El cine es unas de las actividades que me apasiona, que me llena y me permite viajar. Al ingresar a la sala oscura, me olvido de todo y me concentro en lo que acontece en la pantalla grande. Ese es uno de los pretextos que me invitó a emprender el viaje a la capital michoacana: Morelia y su grandioso Festival Internacional de Cine, que cada año es la delicia de los cinéfilos y también de los paseantes.

Ubicada a 315 kilómetros de la Ciudad de México, quizá 4 horas de camino, Morelia suele ser un destino que lo tiene prácticamente todo: desde cafés concurridos en los portales, hasta bares nocturnos y una amplia variedad de vida matutina, que se ve engalanada por una arquitectura novohispana, con tremendas callejuelas.

Debo decir que el camino fue bastante indulgente con mi necesidad de dormir. Contrario a mi costumbre e incitado por la falta de tiempo para dormir, subí al auto, coloqué mis audífonos en los oídos y me olvidé de este mundo, siempre al lado de Morfeo, hasta que el bullicio de una gasolinera en la Avenida Morelos Norte, ya en la capital michoacana, me hizo abrir los ojos, habíamos llegado a nuestro destino.

En 10 minutos llegamos al hotel, ubicado en la calle Gómez Farías, a una cuadra del Cinépolis Centro y a unas 4 de la Plaza de Armas, uno de los espacios con mayor vida de la ciudad de Morelia.

Luego de un baño y una ligera comida reparadora, nos dirigimos al cine, a ver películas, pues esa era la mitad del motivo que nos llevó a este hermoso lugar. Por un buen rato estuvimos en las salas, salimos de un largometraje a otro y rematamos con un corto animado, que cerró nuestro cinéfilo día, era hora de partir para una ducha y salir a la vida de paseante.

A media calle del hotel, ya en camino a la Plaza de Armas para deleitarnos con un buen cafecito, nos encontramos a muchos compañeros de prensa, que iban en busca de lo mismo, así que formamos un grupo grande que se dirigió a los llamados Portales, donde nos esparcimos por los diferentes negocios.

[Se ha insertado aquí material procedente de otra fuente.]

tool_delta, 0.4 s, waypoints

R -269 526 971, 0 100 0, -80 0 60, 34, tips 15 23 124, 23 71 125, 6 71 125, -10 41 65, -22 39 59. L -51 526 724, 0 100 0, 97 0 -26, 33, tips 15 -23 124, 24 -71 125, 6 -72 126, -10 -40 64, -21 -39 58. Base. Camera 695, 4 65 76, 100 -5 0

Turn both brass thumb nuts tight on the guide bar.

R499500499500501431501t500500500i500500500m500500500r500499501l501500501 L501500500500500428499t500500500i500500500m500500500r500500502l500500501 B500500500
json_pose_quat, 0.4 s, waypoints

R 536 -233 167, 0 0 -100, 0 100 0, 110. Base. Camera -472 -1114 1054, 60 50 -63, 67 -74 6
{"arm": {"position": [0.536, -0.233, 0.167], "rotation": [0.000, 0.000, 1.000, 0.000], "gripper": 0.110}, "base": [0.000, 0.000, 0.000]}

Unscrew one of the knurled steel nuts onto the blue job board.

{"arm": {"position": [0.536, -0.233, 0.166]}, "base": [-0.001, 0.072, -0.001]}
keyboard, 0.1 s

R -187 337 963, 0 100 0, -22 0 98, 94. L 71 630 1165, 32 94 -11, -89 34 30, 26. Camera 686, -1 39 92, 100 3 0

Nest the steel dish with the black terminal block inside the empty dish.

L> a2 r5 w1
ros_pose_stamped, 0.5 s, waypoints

El ocaso nos exigía un café, así que sin pensarlo pedimos cada uno el suyo. Para mí un capuchino y un croissant -bueno, yo lo llamo cuernito- que por cierto lo pedí con nata, aunque no tenían en el Café Catedral, donde ingresamos porque tenía una mesita desocupada, parecía que el destino fraguaba algo bueno para nosotros.

A dos tragos de café, en pleno estado Zen, vimos a medio mundo voltear su mirada y nuestra reacción inconsciente fue la misma: girar nuestras cabezas para mirar a Damián Alcázar, el protagonista de tantas cintas como “La ley de Herodes”, “El infierno”, “Crónicas”, “La delgada línea amarilla”, entre muchas otras.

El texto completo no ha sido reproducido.